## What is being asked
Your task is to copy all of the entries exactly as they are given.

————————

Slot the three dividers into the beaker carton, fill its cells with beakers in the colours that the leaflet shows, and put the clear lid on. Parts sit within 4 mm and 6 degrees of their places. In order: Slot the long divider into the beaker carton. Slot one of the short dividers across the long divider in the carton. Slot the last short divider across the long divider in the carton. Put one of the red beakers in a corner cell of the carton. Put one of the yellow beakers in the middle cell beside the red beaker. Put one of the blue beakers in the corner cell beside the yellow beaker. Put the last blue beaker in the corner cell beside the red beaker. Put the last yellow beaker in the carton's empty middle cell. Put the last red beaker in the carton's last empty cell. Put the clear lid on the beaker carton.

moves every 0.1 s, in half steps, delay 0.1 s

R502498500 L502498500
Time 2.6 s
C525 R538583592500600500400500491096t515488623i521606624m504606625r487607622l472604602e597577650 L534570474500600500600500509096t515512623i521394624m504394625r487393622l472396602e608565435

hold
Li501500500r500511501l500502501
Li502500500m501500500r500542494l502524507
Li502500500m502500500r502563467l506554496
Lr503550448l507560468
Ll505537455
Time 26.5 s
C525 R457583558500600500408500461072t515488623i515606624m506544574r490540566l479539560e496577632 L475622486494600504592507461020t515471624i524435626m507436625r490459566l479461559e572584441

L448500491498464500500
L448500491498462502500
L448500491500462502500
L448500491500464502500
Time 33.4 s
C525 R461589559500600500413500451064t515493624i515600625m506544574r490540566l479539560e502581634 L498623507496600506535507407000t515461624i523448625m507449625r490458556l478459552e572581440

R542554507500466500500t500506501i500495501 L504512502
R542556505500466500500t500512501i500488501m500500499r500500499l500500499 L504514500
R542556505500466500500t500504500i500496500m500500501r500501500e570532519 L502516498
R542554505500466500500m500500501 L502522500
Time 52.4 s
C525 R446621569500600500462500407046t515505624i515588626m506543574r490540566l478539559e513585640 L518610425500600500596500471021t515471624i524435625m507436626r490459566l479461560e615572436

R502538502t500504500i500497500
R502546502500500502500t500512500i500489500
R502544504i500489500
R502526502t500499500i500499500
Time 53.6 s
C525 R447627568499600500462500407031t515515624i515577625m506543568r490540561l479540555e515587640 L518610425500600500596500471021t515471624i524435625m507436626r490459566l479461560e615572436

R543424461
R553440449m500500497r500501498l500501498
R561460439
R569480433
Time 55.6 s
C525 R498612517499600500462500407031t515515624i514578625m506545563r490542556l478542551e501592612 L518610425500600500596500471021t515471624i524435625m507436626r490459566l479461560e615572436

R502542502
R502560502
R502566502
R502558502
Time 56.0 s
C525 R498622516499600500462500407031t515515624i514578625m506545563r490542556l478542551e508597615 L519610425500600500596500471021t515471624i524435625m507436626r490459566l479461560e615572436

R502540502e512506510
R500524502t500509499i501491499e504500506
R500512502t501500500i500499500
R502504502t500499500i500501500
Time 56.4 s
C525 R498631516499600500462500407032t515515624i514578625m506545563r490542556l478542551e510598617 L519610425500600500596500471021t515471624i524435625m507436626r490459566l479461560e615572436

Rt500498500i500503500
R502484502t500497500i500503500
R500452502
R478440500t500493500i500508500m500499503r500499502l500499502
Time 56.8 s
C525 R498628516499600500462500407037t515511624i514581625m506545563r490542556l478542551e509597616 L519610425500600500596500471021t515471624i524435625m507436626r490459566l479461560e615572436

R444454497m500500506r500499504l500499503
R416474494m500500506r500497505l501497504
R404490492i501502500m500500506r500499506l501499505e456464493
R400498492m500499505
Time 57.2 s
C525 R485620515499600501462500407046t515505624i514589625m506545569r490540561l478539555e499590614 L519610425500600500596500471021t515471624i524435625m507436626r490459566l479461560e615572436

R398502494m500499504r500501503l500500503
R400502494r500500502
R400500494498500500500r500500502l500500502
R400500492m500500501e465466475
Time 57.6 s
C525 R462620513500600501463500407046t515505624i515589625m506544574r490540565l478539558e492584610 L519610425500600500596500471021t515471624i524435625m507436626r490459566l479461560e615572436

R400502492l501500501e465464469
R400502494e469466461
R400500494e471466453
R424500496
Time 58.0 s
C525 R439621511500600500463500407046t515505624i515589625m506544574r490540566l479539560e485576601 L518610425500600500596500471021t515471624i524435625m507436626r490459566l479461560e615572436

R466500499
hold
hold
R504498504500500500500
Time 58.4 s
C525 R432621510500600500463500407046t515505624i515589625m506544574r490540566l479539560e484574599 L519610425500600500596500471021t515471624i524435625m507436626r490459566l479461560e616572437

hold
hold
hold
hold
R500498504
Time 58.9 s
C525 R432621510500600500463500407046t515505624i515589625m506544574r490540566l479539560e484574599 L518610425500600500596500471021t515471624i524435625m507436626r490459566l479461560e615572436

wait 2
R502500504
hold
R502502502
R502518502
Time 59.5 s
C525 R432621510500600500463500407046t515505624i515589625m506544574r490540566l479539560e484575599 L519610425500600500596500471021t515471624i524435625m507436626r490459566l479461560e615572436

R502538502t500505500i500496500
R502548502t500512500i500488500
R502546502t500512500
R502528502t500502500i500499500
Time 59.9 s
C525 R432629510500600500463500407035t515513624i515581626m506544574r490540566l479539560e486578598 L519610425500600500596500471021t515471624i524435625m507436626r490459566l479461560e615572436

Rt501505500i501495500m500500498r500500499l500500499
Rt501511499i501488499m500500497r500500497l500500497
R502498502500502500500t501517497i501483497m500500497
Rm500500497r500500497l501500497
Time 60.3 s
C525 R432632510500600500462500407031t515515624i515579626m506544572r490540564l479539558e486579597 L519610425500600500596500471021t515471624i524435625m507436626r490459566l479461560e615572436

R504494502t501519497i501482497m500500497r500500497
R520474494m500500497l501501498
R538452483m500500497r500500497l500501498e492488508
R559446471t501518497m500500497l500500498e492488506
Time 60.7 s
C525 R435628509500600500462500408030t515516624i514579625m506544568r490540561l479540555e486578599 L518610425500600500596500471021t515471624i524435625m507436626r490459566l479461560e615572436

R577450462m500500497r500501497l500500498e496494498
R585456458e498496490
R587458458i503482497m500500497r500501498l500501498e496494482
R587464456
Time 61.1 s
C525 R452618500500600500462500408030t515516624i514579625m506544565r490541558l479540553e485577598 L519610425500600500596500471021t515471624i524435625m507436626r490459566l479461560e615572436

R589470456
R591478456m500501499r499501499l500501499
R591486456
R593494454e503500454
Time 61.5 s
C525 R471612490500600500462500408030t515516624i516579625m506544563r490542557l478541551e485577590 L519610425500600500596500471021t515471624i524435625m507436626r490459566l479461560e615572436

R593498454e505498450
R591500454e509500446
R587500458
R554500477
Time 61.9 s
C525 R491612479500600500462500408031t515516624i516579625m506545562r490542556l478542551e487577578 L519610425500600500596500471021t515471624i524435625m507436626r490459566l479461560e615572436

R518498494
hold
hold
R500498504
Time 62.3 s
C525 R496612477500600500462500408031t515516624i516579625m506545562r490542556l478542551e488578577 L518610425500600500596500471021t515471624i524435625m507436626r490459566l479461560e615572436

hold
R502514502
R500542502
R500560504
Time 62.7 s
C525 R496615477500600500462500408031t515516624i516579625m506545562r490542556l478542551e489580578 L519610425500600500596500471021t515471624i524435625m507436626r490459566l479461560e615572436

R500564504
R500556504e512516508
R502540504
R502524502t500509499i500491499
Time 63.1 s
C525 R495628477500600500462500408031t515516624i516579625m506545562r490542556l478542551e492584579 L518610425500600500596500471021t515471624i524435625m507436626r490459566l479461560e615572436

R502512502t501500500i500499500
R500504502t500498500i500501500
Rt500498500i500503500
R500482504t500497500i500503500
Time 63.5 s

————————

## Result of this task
Slot the three dividers into the beaker carton, fill its cells with beakers in the colours that the leaflet shows, and put the clear lid on. Parts sit within 4 mm and 6 degrees of their places. In order: Slot the long divider into the beaker carton. Slot one of the short dividers across the long divider in the carton. Slot the last short divider across the long divider in the carton. Put one of the red beakers in a corner cell of the carton. Put one of the yellow beakers in the middle cell beside the red beaker. Put one of the blue beakers in the corner cell beside the yellow beaker. Put the last blue beaker in the corner cell beside the red beaker. Put the last yellow beaker in the carton's empty middle cell. Put the last red beaker in the carton's last empty cell. Put the clear lid on the beaker carton.

moves every 0.1 s, in half steps, delay 0.1 s

R502498500 L502498500
Time 2.6 s
C525 R538583592500600500400500491096t515488623i521606624m504606625r487607622l472604602e597577650 L534570474500600500600500509096t515512623i521394624m504394625r487393622l472396602e608565435

hold
Li501500500r500511501l500502501
Li502500500m501500500r500542494l502524507
Li502500500m502500500r502563467l506554496
Lr503550448l507560468
Ll505537455
Time 26.5 s
C525 R457583558500600500408500461072t515488623i515606624m506544574r490540566l479539560e496577632 L475622486494600504592507461020t515471624i524435626m507436625r490459566l479461559e572584441

L448500491498464500500
L448500491498462502500
L448500491500462502500
L448500491500464502500
Time 33.4 s
C525 R461589559500600500413500451064t515493624i515600625m506544574r490540566l479539560e502581634 L498623507496600506535507407000t515461624i523448625m507449625r490458556l478459552e572581440

R542554507500466500500t500506501i500495501 L504512502
R542556505500466500500t500512501i500488501m500500499r500500499l500500499 L504514500
R542556505500466500500t500504500i500496500m500500501r500501500e570532519 L502516498
R542554505500466500500m500500501 L502522500
Time 52.4 s
C525 R446621569500600500462500407046t515505624i515588626m506543574r490540566l478539559e513585640 L518610425500600500596500471021t515471624i524435625m507436626r490459566l479461560e615572436

R502538502t500504500i500497500
R502546502500500502500t500512500i500489500
R502544504i500489500
R502526502t500499500i500499500
Time 53.6 s
C525 R447627568499600500462500407031t515515624i515577625m506543568r490540561l479540555e515587640 L518610425500600500596500471021t515471624i524435625m507436626r490459566l479461560e615572436

R543424461
R553440449m500500497r500501498l500501498
R561460439
R569480433
Time 55.6 s
C525 R498612517499600500462500407031t515515624i514578625m506545563r490542556l478542551e501592612 L518610425500600500596500471021t515471624i524435625m507436626r490459566l479461560e615572436

R502542502
R502560502
R502566502
R502558502
Time 56.0 s
C525 R498622516499600500462500407031t515515624i514578625m506545563r490542556l478542551e508597615 L519610425500600500596500471021t515471624i524435625m507436626r490459566l479461560e615572436

R502540502e512506510
R500524502t500509499i501491499e504500506
R500512502t501500500i500499500
R502504502t500499500i500501500
Time 56.4 s
C525 R498631516499600500462500407032t515515624i514578625m506545563r490542556l478542551e510598617 L519610425500600500596500471021t515471624i524435625m507436626r490459566l479461560e615572436

Rt500498500i500503500
R502484502t500497500i500503500
R500452502
R478440500t500493500i500508500m500499503r500499502l500499502
Time 56.8 s
C525 R498628516499600500462500407037t515511624i514581625m506545563r490542556l478542551e509597616 L519610425500600500596500471021t515471624i524435625m507436626r490459566l479461560e615572436

R444454497m500500506r500499504l500499503
R416474494m500500506r500497505l501497504
R404490492i501502500m500500506r500499506l501499505e456464493
R400498492m500499505
Time 57.2 s
C525 R485620515499600501462500407046t515505624i514589625m506545569r490540561l478539555e499590614 L519610425500600500596500471021t515471624i524435625m507436626r490459566l479461560e615572436

R398502494m500499504r500501503l500500503
R400502494r500500502
R400500494498500500500r500500502l500500502
R400500492m500500501e465466475
Time 57.6 s
C525 R462620513500600501463500407046t515505624i515589625m506544574r490540565l478539558e492584610 L519610425500600500596500471021t515471624i524435625m507436626r490459566l479461560e615572436

R400502492l501500501e465464469
R400502494e469466461
R400500494e471466453
R424500496
Time 58.0 s
C525 R439621511500600500463500407046t515505624i515589625m506544574r490540566l479539560e485576601 L518610425500600500596500471021t515471624i524435625m507436626r490459566l479461560e615572436

R466500499
hold
hold
R504498504500500500500
Time 58.4 s
C525 R432621510500600500463500407046t515505624i515589625m506544574r490540566l479539560e484574599 L519610425500600500596500471021t515471624i524435625m507436626r490459566l479461560e616572437

hold
hold
hold
hold
R500498504
Time 58.9 s
C525 R432621510500600500463500407046t515505624i515589625m506544574r490540566l479539560e484574599 L518610425500600500596500471021t515471624i524435625m507436626r490459566l479461560e615572436

wait 2
R502500504
hold
R502502502
R502518502
Time 59.5 s
C525 R432621510500600500463500407046t515505624i515589625m506544574r490540566l479539560e484575599 L519610425500600500596500471021t515471624i524435625m507436626r490459566l479461560e615572436

R502538502t500505500i500496500
R502548502t500512500i500488500
R502546502t500512500
R502528502t500502500i500499500
Time 59.9 s
C525 R432629510500600500463500407035t515513624i515581626m506544574r490540566l479539560e486578598 L519610425500600500596500471021t515471624i524435625m507436626r490459566l479461560e615572436

Rt501505500i501495500m500500498r500500499l500500499
Rt501511499i501488499m500500497r500500497l500500497
R502498502500502500500t501517497i501483497m500500497
Rm500500497r500500497l501500497
Time 60.3 s
C525 R432632510500600500462500407031t515515624i515579626m506544572r490540564l479539558e486579597 L519610425500600500596500471021t515471624i524435625m507436626r490459566l479461560e615572436

R504494502t501519497i501482497m500500497r500500497
R520474494m500500497l501501498
R538452483m500500497r500500497l500501498e492488508
R559446471t501518497m500500497l500500498e492488506
Time 60.7 s
C525 R435628509500600500462500408030t515516624i514579625m506544568r490540561l479540555e486578599 L518610425500600500596500471021t515471624i524435625m507436626r490459566l479461560e615572436

R577450462m500500497r500501497l500500498e496494498
R585456458e498496490
R587458458i503482497m500500497r500501498l500501498e496494482
R587464456
Time 61.1 s
C525 R452618500500600500462500408030t515516624i514579625m506544565r490541558l479540553e485577598 L519610425500600500596500471021t515471624i524435625m507436626r490459566l479461560e615572436

R589470456
R591478456m500501499r499501499l500501499
R591486456
R593494454e503500454
Time 61.5 s
C525 R471612490500600500462500408030t515516624i516579625m506544563r490542557l478541551e485577590 L519610425500600500596500471021t515471624i524435625m507436626r490459566l479461560e615572436

R593498454e505498450
R591500454e509500446
R587500458
R554500477
Time 61.9 s
C525 R491612479500600500462500408031t515516624i516579625m506545562r490542556l478542551e487577578 L519610425500600500596500471021t515471624i524435625m507436626r490459566l479461560e615572436

R518498494
hold
hold
R500498504
Time 62.3 s
C525 R496612477500600500462500408031t515516624i516579625m506545562r490542556l478542551e488578577 L518610425500600500596500471021t515471624i524435625m507436626r490459566l479461560e615572436

hold
R502514502
R500542502
R500560504
Time 62.7 s
C525 R496615477500600500462500408031t515516624i516579625m506545562r490542556l478542551e489580578 L519610425500600500596500471021t515471624i524435625m507436626r490459566l479461560e615572436

R500564504
R500556504e512516508
R502540504
R502524502t500509499i500491499
Time 63.1 s
C525 R495628477500600500462500408031t515516624i516579625m506545562r490542556l478542551e492584579 L518610425500600500596500471021t515471624i524435625m507436626r490459566l479461560e615572436

R502512502t501500500i500499500
R500504502t500498500i500501500
Rt500498500i500503500
R500482504t500497500i500503500
Time 63.5 s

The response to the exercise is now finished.